‘Geef iedereen nou toch een basisinkomen’, bepleitte de Londense hoogleraar economie Guy Standing onlangs op het World Economic Forum in Davos. Veel bijval kreeg Standing niet van de aanwezige wereldleiders. Maar als het basisinkomen zelfs tot Davos is doorgedrongen, dan weet je dat zo’n idee een blijvertje is.
Het is ook een fascinerend gedachte-experiment: stel nu dat je geld krijgt zonder dat er een ruil in het spel is. Je hoeft voor dat geld dus niet te werken, niet te solliciteren, niet de plaatselijke bloembak te begieten. Je hoeft niet eens dankbaar te zijn; je krijgt dat geld, gewoon omdat je bestaat. Wat dan? Sommigen vrezen dat mensen acuut lui worden en vooral vieze karweitjes zullen mijden. Anderen verwachten dat gratis geld juist veel creativiteit en werklust los gaat maken. Beide mogelijkheden zijn goed voorstelbaar, dus verder argumenteren gaat niet helpen. In zo’n geval kun je beter de werkelijkheid laten antwoorden door een experiment op te zetten en te kijken wat er gebeurt.
Dat is precies wat de gemeente Terneuzen wilde doen. Twintig inwoners die langdurig in de bijstand zitten, zouden voortaan een gift krijgen in plaats van een uitkering. Een bescheiden en behoorlijk veilig experiment, zou je zeggen. Het ministerie van Sociale Zaken floot Terneuzen vorige week echter direct terug. Geld geven zonder voorwaarden te stellen, daar doen we in Nederland principieel niet aan. Geld behoor je te verdienen – economisch én moreel gesproken. Dat idee zit diep, ook bij mij. De vraag is: tot wat voor mensen maakt dat ons?

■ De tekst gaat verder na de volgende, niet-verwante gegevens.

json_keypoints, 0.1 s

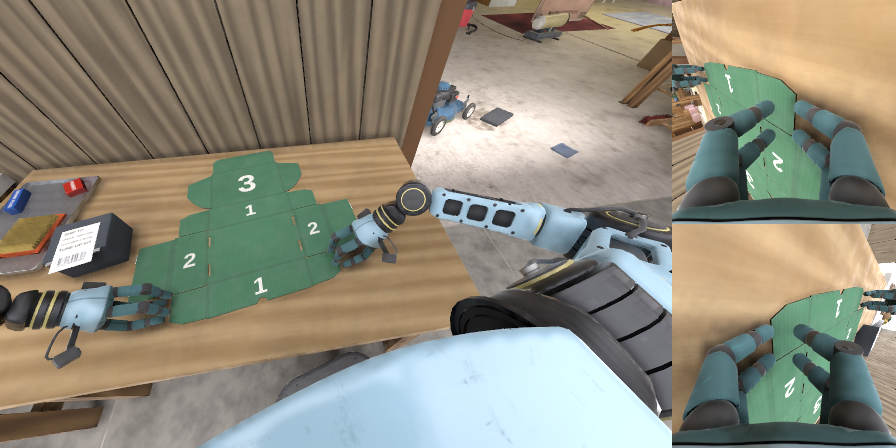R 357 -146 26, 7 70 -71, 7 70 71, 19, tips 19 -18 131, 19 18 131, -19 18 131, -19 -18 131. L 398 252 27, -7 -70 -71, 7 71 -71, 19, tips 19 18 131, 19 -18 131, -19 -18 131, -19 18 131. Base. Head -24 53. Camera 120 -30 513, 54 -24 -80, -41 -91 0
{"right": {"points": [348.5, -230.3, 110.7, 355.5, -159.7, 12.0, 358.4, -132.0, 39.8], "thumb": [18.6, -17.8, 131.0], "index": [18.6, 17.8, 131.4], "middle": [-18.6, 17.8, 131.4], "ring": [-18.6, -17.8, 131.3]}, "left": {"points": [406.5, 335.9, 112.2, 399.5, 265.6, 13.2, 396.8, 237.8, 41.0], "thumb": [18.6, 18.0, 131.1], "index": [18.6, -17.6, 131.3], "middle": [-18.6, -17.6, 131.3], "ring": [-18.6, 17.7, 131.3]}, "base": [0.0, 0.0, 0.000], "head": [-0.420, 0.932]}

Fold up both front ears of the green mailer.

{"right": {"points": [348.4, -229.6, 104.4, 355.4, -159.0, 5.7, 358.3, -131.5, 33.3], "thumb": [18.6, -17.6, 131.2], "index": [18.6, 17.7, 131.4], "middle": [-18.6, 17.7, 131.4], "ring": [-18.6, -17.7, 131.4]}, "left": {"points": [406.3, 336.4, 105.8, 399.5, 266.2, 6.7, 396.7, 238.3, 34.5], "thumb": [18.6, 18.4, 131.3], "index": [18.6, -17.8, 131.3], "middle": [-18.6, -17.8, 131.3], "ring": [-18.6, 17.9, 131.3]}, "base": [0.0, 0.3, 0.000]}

Tijdens een wandeling op een regenachtige winteravond hoor ik een noodkreet: ‘Help, ik verdrink!’ Ik zie een dikke man onhandig watertrappelen in de singel. Kopje onder gaat hij niet. Een medewerker van de plaatselijke horeca belt met 112, dus dat is geregeld. ‘Het is best gevaarlijk om nu in het water te springen’, overweeg ik. ‘Hij kan me wel naar beneden trekken.’ Aan de oever van de singel roept een jonge vrouw de man inmiddels bemoedigende woorden toe. ‘Zwem, je kunt het!’ Langzaam maakt hij een paar slagen richting oever.
Als de man bijna de oever bereikt, doe ook ik mijn mond open. ‘Kun je op de bodem staan?’, vraag ik. ‘Neehee’, kermt hij. Ik geloof hem niet; ik ken die plek. De man flapt zijn armen op de oever, schuift zijn bovenlijf ertussen en blijft liggen, benen nog in het water. Samen met een andere passant trek ik de drenkeling aan zijn riem verder de oever op. Ondertussen is de brandweer gearriveerd en neemt de commandant de regie over. De drenkeling wordt per brancard afgevoerd.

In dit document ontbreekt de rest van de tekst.